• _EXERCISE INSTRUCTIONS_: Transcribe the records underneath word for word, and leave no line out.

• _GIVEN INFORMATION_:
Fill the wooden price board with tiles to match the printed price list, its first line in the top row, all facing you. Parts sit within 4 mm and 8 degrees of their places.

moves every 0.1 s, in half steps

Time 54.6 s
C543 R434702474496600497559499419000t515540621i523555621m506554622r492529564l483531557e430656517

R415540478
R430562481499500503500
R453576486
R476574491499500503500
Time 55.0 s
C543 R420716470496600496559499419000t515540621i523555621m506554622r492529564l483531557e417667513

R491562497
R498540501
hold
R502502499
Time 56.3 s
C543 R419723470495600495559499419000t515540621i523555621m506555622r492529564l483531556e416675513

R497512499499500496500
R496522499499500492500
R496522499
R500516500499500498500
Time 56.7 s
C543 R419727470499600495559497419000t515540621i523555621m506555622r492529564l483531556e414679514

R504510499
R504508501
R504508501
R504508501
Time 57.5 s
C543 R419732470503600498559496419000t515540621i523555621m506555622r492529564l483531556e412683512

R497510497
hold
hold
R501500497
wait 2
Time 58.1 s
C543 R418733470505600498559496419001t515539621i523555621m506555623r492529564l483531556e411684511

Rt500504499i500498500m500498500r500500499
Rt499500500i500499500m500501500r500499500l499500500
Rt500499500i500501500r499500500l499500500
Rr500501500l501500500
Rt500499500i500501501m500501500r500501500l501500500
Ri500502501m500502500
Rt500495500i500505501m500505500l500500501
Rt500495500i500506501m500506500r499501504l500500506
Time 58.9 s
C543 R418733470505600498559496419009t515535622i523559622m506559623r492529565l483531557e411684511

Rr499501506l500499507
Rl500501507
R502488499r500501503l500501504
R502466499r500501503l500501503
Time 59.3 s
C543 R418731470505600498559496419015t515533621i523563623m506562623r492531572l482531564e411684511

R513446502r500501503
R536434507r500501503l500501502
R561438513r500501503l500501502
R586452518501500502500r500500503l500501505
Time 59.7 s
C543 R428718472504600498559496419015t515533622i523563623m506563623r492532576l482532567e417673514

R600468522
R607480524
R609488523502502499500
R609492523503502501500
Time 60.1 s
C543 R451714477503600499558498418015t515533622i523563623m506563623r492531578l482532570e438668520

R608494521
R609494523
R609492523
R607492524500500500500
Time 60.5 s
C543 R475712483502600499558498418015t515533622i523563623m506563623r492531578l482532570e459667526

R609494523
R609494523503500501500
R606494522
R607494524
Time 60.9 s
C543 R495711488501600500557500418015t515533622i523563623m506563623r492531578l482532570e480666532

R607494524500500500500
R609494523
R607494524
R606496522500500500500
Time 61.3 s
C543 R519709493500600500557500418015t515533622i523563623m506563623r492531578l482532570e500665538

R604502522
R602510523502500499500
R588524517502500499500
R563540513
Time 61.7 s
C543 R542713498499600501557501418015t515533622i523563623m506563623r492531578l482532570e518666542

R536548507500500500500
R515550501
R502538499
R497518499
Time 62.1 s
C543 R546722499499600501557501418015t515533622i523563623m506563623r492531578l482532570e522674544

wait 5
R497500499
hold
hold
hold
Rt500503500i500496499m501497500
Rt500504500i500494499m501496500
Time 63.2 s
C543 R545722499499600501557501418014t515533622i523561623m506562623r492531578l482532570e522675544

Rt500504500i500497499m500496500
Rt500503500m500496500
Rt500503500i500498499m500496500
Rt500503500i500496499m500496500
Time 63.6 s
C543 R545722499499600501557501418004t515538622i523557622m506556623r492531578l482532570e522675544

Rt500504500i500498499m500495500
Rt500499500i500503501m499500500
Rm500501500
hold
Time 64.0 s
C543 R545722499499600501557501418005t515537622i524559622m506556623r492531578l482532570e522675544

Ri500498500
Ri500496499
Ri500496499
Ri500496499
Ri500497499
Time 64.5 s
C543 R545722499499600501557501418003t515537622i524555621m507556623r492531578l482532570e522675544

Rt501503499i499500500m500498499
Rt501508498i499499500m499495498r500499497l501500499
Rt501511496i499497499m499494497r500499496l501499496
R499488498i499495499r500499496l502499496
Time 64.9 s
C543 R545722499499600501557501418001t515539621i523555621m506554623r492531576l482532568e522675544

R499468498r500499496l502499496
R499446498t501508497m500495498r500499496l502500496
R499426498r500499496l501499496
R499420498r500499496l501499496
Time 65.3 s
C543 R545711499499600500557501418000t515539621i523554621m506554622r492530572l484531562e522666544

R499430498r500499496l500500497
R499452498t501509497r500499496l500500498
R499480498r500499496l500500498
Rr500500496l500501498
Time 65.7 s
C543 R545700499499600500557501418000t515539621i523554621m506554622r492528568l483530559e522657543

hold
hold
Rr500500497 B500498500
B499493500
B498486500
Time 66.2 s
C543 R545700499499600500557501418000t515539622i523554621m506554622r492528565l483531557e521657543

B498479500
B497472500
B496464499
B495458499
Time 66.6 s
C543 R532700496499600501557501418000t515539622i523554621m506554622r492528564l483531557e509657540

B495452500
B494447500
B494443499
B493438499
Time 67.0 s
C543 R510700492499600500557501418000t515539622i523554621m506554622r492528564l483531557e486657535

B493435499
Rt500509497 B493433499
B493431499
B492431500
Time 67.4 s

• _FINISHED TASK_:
Fill the wooden price board with tiles to match the printed price list, its first line in the top row, all facing you. Parts sit within 4 mm and 8 degrees of their places.

moves every 0.1 s, in half steps

Time 54.6 s
C543 R434702474496600497559499419000t515540621i523555621m506554622r492529564l483531557e430656517

R415540478
R430562481499500503500
R453576486
R476574491499500503500
Time 55.0 s
C543 R420716470496600496559499419000t515540621i523555621m506554622r492529564l483531557e417667513

R491562497
R498540501
hold
R502502499
Time 56.3 s
C543 R419723470495600495559499419000t515540621i523555621m506555622r492529564l483531556e416675513

R497512499499500496500
R496522499499500492500
R496522499
R500516500499500498500
Time 56.7 s
C543 R419727470499600495559497419000t515540621i523555621m506555622r492529564l483531556e414679514

R504510499
R504508501
R504508501
R504508501
Time 57.5 s
C543 R419732470503600498559496419000t515540621i523555621m506555622r492529564l483531556e412683512

R497510497
hold
hold
R501500497
wait 2
Time 58.1 s
C543 R418733470505600498559496419001t515539621i523555621m506555623r492529564l483531556e411684511

Rt500504499i500498500m500498500r500500499
Rt499500500i500499500m500501500r500499500l499500500
Rt500499500i500501500r499500500l499500500
Rr500501500l501500500
Rt500499500i500501501m500501500r500501500l501500500
Ri500502501m500502500
Rt500495500i500505501m500505500l500500501
Rt500495500i500506501m500506500r499501504l500500506
Time 58.9 s
C543 R418733470505600498559496419009t515535622i523559622m506559623r492529565l483531557e411684511

Rr499501506l500499507
Rl500501507
R502488499r500501503l500501504
R502466499r500501503l500501503
Time 59.3 s
C543 R418731470505600498559496419015t515533621i523563623m506562623r492531572l482531564e411684511

R513446502r500501503
R536434507r500501503l500501502
R561438513r500501503l500501502
R586452518501500502500r500500503l500501505
Time 59.7 s
C543 R428718472504600498559496419015t515533622i523563623m506563623r492532576l482532567e417673514

R600468522
R607480524
R609488523502502499500
R609492523503502501500
Time 60.1 s
C543 R451714477503600499558498418015t515533622i523563623m506563623r492531578l482532570e438668520

R608494521
R609494523
R609492523
R607492524500500500500
Time 60.5 s
C543 R475712483502600499558498418015t515533622i523563623m506563623r492531578l482532570e459667526

R609494523
R609494523503500501500
R606494522
R607494524
Time 60.9 s
C543 R495711488501600500557500418015t515533622i523563623m506563623r492531578l482532570e480666532

R607494524500500500500
R609494523
R607494524
R606496522500500500500
Time 61.3 s
C543 R519709493500600500557500418015t515533622i523563623m506563623r492531578l482532570e500665538

R604502522
R602510523502500499500
R588524517502500499500
R563540513
Time 61.7 s
C543 R542713498499600501557501418015t515533622i523563623m506563623r492531578l482532570e518666542

R536548507500500500500
R515550501
R502538499
R497518499
Time 62.1 s
C543 R546722499499600501557501418015t515533622i523563623m506563623r492531578l482532570e522674544

wait 5
R497500499
hold
hold
hold
Rt500503500i500496499m501497500
Rt500504500i500494499m501496500
Time 63.2 s
C543 R545722499499600501557501418014t515533622i523561623m506562623r492531578l482532570e522675544

Rt500504500i500497499m500496500
Rt500503500m500496500
Rt500503500i500498499m500496500
Rt500503500i500496499m500496500
Time 63.6 s
C543 R545722499499600501557501418004t515538622i523557622m506556623r492531578l482532570e522675544

Rt500504500i500498499m500495500
Rt500499500i500503501m499500500
Rm500501500
hold
Time 64.0 s
C543 R545722499499600501557501418005t515537622i524559622m506556623r492531578l482532570e522675544

Ri500498500
Ri500496499
Ri500496499
Ri500496499
Ri500497499
Time 64.5 s
C543 R545722499499600501557501418003t515537622i524555621m507556623r492531578l482532570e522675544

Rt501503499i499500500m500498499
Rt501508498i499499500m499495498r500499497l501500499
Rt501511496i499497499m499494497r500499496l501499496
R499488498i499495499r500499496l502499496
Time 64.9 s
C543 R545722499499600501557501418001t515539621i523555621m506554623r492531576l482532568e522675544

R499468498r500499496l502499496
R499446498t501508497m500495498r500499496l502500496
R499426498r500499496l501499496
R499420498r500499496l501499496
Time 65.3 s
C543 R545711499499600500557501418000t515539621i523554621m506554622r492530572l484531562e522666544

R499430498r500499496l500500497
R499452498t501509497r500499496l500500498
R499480498r500499496l500500498
Rr500500496l500501498
Time 65.7 s
C543 R545700499499600500557501418000t515539621i523554621m506554622r492528568l483530559e522657543

hold
hold
Rr500500497 B500498500
B499493500
B498486500
Time 66.2 s
C543 R545700499499600500557501418000t515539622i523554621m506554622r492528565l483531557e521657543

B498479500
B497472500
B496464499
B495458499
Time 66.6 s
C543 R532700496499600501557501418000t515539622i523554621m506554622r492528564l483531557e509657540

B495452500
B494447500
B494443499
B493438499
Time 67.0 s
C543 R510700492499600500557501418000t515539622i523554621m506554622r492528564l483531557e486657535

B493435499
Rt500509497 B493433499
B493431499
B492431500
Time 67.4 s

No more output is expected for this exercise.